A bordo dos tumbeiros31, vários negros morriam. Na viagem aconteciam revoltas, suicídios, doenças parasitárias, escorbuto, choque da passagem à situação de servidão, choque com a partida para um mundo desconhecido, outros se suicidavam na chegada ao novo mundo. Assim, calcula-se que havia uma perda de cerca de 22% dos negros nessas viagens. M’Bokolo (2009, p. 294-295) cita Fréderic Mauro:

Os homens estavam empilhados no fundo do porão, acorrentados, por medo de que se revoltassem e matassem todos os brancos a bordo. Às mulheres estava reservada a segunda entreponte. As que estavam grávidas eram concentradas na cabina da ré. As crianças estavam empilhadas na primeira entreponte como arenques num barril. No caso de quererem dormir, caíam uns em cima dos outros. Para satisfazer as necessidades havia sentinas mas, como muitos receavam perder o seu lugar, aliviavam-se onde se achavam, sobretudo os homens cruelmente acumulados de tal modo que entre eles o calor e o cheiro se tornavam insuportáveis.

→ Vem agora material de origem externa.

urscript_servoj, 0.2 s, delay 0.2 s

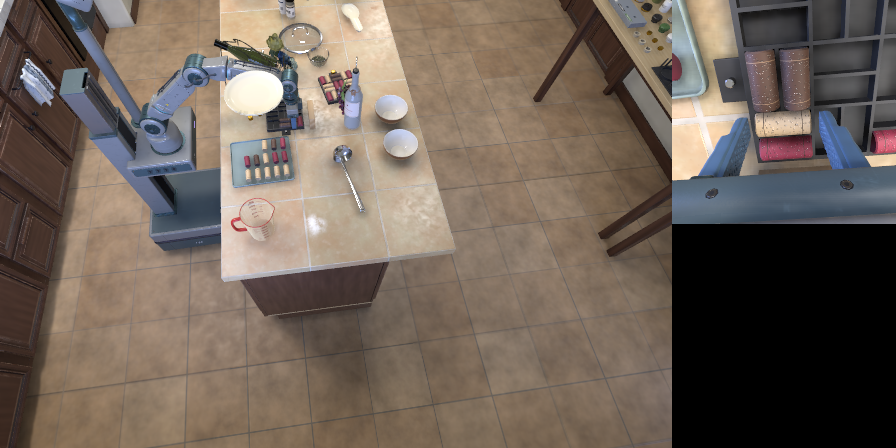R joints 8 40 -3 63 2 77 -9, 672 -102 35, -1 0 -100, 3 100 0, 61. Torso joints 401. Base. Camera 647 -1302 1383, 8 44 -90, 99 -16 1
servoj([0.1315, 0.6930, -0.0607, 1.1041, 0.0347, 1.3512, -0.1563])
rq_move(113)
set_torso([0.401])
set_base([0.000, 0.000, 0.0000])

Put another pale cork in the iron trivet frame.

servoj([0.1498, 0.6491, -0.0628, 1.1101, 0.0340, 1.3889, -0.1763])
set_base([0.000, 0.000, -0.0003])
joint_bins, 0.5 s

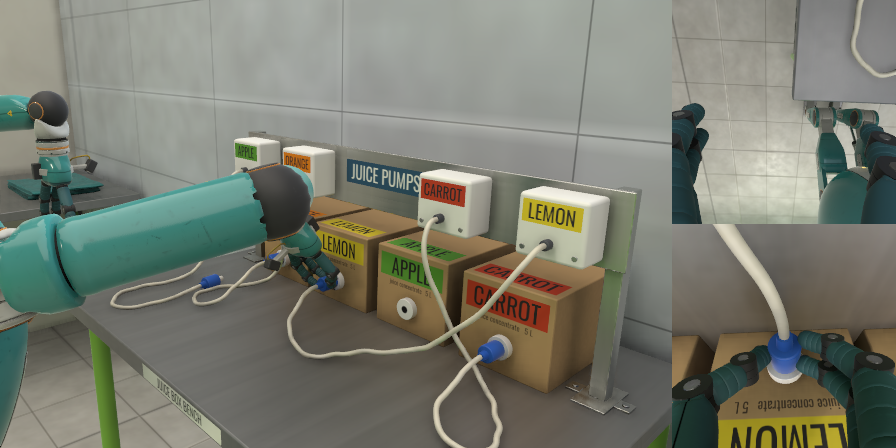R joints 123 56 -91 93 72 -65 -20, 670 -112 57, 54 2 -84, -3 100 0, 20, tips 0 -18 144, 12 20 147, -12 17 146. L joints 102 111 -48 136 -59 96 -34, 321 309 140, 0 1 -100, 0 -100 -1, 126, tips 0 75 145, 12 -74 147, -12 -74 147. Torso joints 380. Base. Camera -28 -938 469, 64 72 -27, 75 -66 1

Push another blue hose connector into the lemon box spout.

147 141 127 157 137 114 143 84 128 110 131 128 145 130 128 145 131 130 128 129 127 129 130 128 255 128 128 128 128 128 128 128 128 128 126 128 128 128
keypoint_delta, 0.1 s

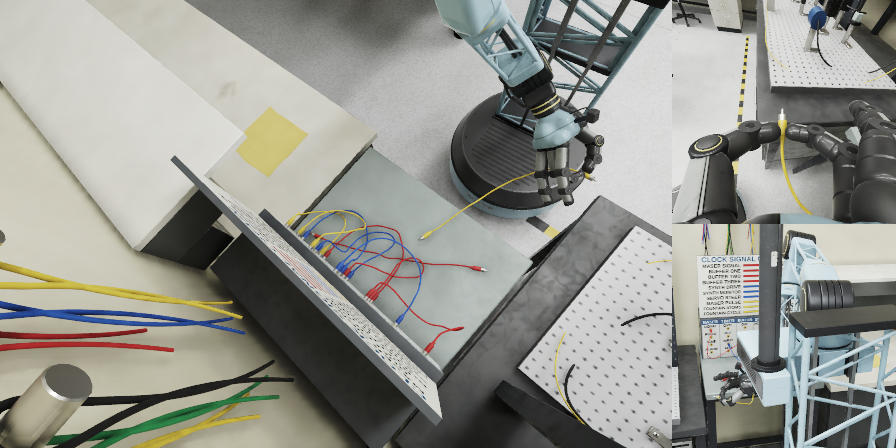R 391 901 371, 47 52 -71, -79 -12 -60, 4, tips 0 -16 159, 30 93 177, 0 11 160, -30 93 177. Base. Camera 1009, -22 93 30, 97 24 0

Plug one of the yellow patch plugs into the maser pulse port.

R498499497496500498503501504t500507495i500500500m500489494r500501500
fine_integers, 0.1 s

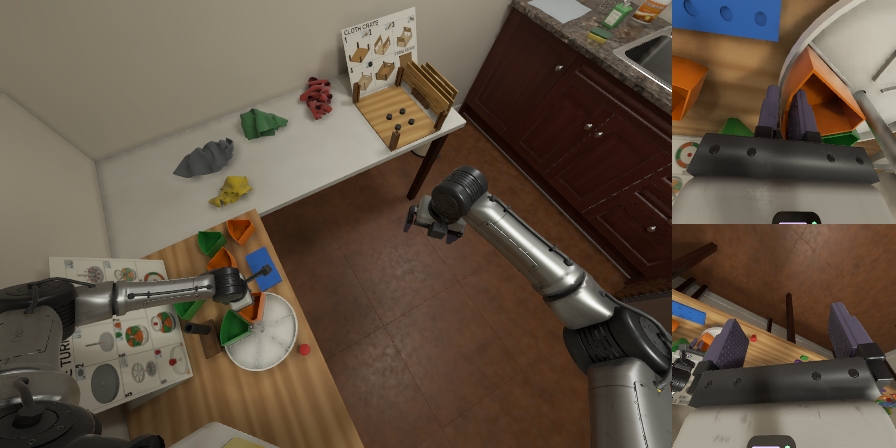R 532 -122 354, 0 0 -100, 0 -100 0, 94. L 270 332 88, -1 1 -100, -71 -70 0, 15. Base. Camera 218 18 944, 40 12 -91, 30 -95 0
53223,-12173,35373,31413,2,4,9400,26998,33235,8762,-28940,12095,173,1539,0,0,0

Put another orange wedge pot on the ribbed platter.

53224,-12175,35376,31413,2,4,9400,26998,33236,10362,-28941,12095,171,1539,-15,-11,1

Paralelo ao tráfico de negros havia também o interesse por outros produtos da África, como o ouro e algumas especiarias, não só por parte dos portugueses, mas de outras potências europeias da época. “[...] os homens nunca representaram a única mercadoria do comércio, sendo contudo sem dúvida a mais procurada. [...]” (M’BOKOLO, 2009, p. 318). Assim que,

31 Navios negreiros portugueses.

nos finais do século XVIII, quando o tráfico negreiro já não se caracterizava como um futuro rentável, o comércio desses produtos (marfim, ouro, malagueta, madeira para fins diversos, peles, azeite de dendê, goma, tecidos) manteve as negociações entre África e Europa.

A experiência de portugueses e espanhóis era anterior à instituição da escravidão na América Latina por pelo menos um século. A experiência dessas duas potências é, inclusive, maior que a experiência dos franceses e ingleses. O Brasil foi o maior importador de escravos africanos: “Ao longo de todo o período de tráfico negreiro, este país recebeu cerca de 38% do efetivo total de africanos introduzidos no Novo Mundo” (KNIGHT; TALIB; CURTIN, 2010, p. 890).

Vários autores, a exemplo de Silva (2005), afirmam que as principais etnias africanas que vieram para o Brasil, na época de sua colonização, foram os grupos sudaneses e bantus. (1) Os sudaneses vindos da África Ocidental (hoje Nigéria, Benin e Togo), se concentraram nas regiões da Bahia e Pernambuco, por volta do século XVII até o XIX. Os grupos étnicos que formavam essa região eram, basicamente, os iorubás ou nagôs e jêjes (ewe ou fon). Por sua vez, os nagôs eram subdivididos em ketu, ijexá, egbá, entre outros. Os hausás, tapas, peuls, fulas e mandingas também faziam parte do grupo dos sudaneses. Estes eram nações islamizadas. Concentraram-se na região açucareira da Bahia e de Pernambuco, por volta do século XVII até meados do século XIX; (2) os bantus, vindos das regiões, onde hoje se localizam o Congo, Angola e Moçambique, se instalaram por quase todo o litoral brasileiro, Minas Gerais e Goiás, em fins do século XVI até o XIX, eram formados por angolas, caçanjes, bengalas, entre outros. De acordo com Silva (2005), foram os bantus quem mais influenciaram a cultura brasileira. Influenciaram na música, na língua, na culinária etc.